Hopefully this is going to be pretty basic stuff for someone. I have a mechanically variable capacitor and to prevent electrode shorting, I have deposited a small amount of oxide on the side walls. For my Matlab model I need the equation for capacitance which takes this oxide into account. I can't seem to find a generic formula for capacitance of a parallel plate or comb capacitor with oxide on the side walls (not filling entire gap between electrodes). I need formulas for both geometries.

Rachel

2. Jul 10, 2012

### the_emi_guy

Closed form expressions for capacitance only exist for specific geometries, parallel plate being the simplest. The parallel plate formula assumes that plates separation is much less than plate area, and that the plates are the same shape and not offset from each other.
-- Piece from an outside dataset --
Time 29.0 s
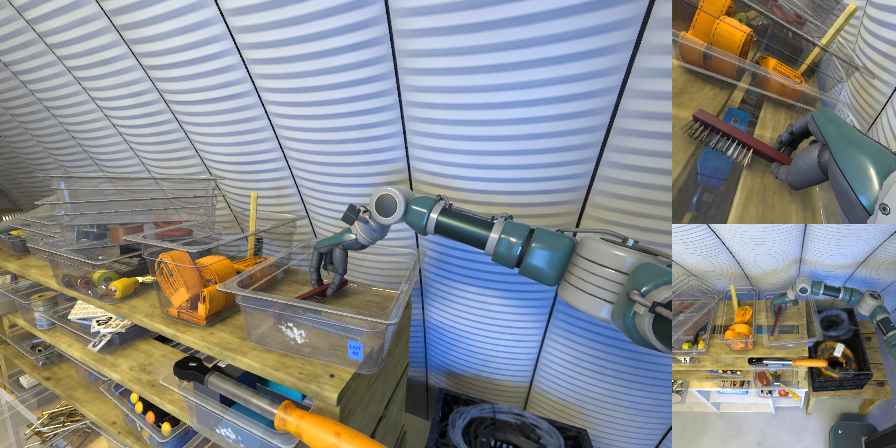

It would be easy to incorporate various layers of DK stacked between the plates into this formula. Sounds like your difficulty is your geometry, not your DK. Maybe you need to describe your geometry more. If it is like the variable capacitor found in old tube radios, you will only have a closed form expression if the geometry was specifically designed to provide it.

3. Jul 10, 2012

### rg6g09

Sorry if I was unclear. Perhaps it would be best to ignore the variable capacitor part as the geometry is exactly that of a standard parallel plate capacitor and comb capacitor. Typically the capacitance would be C = eA/d and C = 2NeA/d The only issue is I have deposited a thin layer of dielectric material onto the electrodes and need a modified equation for the capacitance now.

4. Jul 10, 2012

### jim hardy

Hmmm interesting

so you need to figure an effective Dielectric Constant for the space between the plates?

dielectric constant for Al2O3 is 9 to 11 per wikipedia

so it seems to me this would be analogous to conductances in series, sum of (DC-1 X thickness) ? for first approximation anyway?

and if the film is very thin in comparison to air gap it effectively disappears ?

is my thinking straight ? More energy per cc is stored in the film, but it's very thin.

old jim